NUMU Show Explores 'Truth'
New exhibit works like a game of artistic 'telephone,' with 49 different interpretations
December 26, 2018 by Jeffrey Edalatpour
Shane Guffogg began the 'Circle of Truth' project with this painting. See all 48 artist responses at NUMU.
The idea was simple enough. Over the course of seven years, 49 artists created paintings inspired by a single theme: "Truth.". They collaborated—albeit remotely and virtually—until 49 smaller, yet not less significant, truths emerged.
The results, now on display at the New Museum of Los Gatos, are a revelation. Not so much in the individual cultural artifacts themselves but in culmination, as they offer a window on how each of the artists think. In this way, "Circle of Truth" works a bit like an old-fashioned psychological exam. It is a Rorschach test for the ages. It is the artist's psyche we see on the canvas, formulating thoughts or shouts or dreams.
Co-curators Laura Hipke and Shane Guffogg asked participating artists to play a painterly version of the surrealist game exquisite corpse—a.k.a. the Telephone Game. The rules were detailed but fairly loose. The first artist in the chain, Guffogg himself, started the project with his painting, a Rothko-esque take on a blurred, madras plaid. Without signing the work, he then sent it to the second artist in the chain along with a blank linen canvas. Keeping the theme of truth in mind, each artist then had two weeks to come up with a painted response before sending their piece on to the next artist in the circle.

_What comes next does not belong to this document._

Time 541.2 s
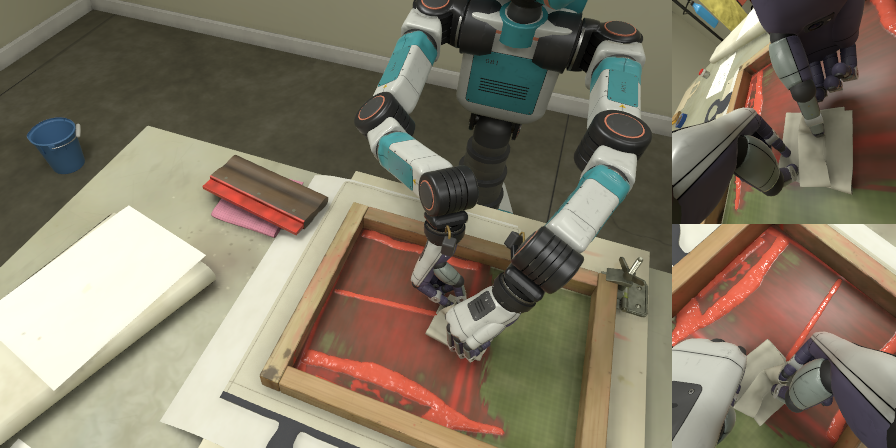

Every painting is 20 square inches. They are arranged on NUMU's walls in the order they were created. The curators also asked that the artist write an essay about their experience once the painting was finished. Excerpts from those essays hang underneath the work.

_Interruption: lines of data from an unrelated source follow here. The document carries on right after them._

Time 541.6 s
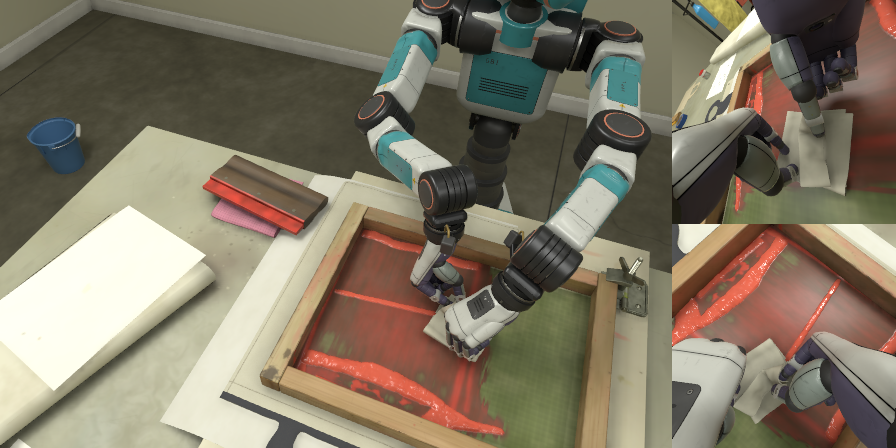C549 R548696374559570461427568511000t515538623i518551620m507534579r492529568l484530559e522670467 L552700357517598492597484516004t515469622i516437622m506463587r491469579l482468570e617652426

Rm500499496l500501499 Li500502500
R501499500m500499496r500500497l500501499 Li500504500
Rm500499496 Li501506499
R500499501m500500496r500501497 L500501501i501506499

For his part, Guffogg had this to say: "The Golden Mean is the mathematical code of nature that gives the flower instructions on how to grow its petals." His initial foray into philosophizing later gave way to a doleful anecdote or two.

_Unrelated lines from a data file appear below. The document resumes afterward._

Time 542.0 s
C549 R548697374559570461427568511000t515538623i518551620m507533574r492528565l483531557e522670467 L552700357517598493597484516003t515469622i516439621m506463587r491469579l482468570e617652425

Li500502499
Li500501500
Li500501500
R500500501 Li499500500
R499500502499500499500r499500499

Lita Albuquerque, Artist No. 33, had some trouble. "I could not get anywhere and was very frustrated and covered it over many times as it just was not happening," she writes. But as you move about the gallery, you pay more attention to the shared visual language that jumps from canvas to canvas.
You can see the gears of each artist's mind turning as they interpret and recapitulate the "visiting" work in their own style. In the run-up to Albuquerque's angry gray brushstrokes, you watch the forms and colors evolve to meet her painting as if in real time. Cheryl Ekstrom describes her all-white No. 28 as "a retaliation" against No. 27. It looks like a block of freshly cast plaster that's cracked after falling from a great height. Greg Colson sees a face in the center of that white slab. He uses a watery black outline to shape someone's masked profile, adding in the words "bandage," "bandana" and "blindfold." Alex Gross senses something clinical about Colson's work. At the top of his canvas, he paints in all capital letters: PROTECTION RESTRICTION ADDICTION. Beneath that, two women appear in an illustrated style that recalls a colorless Roy Lichtenstein, as if they'd been drawn monochromatically with a fine lead pencil. A nurse from the 1950s inoculates her patient, a contemporary girl who's holding onto her iPhone while also sporting a neck brace. Pale peach polka dots appear at random intervals across the canvas. Those abstract dots make an appearance in the next four paintings. If there's a single truth that emerges from the exhibit, it's that artists like polka dots.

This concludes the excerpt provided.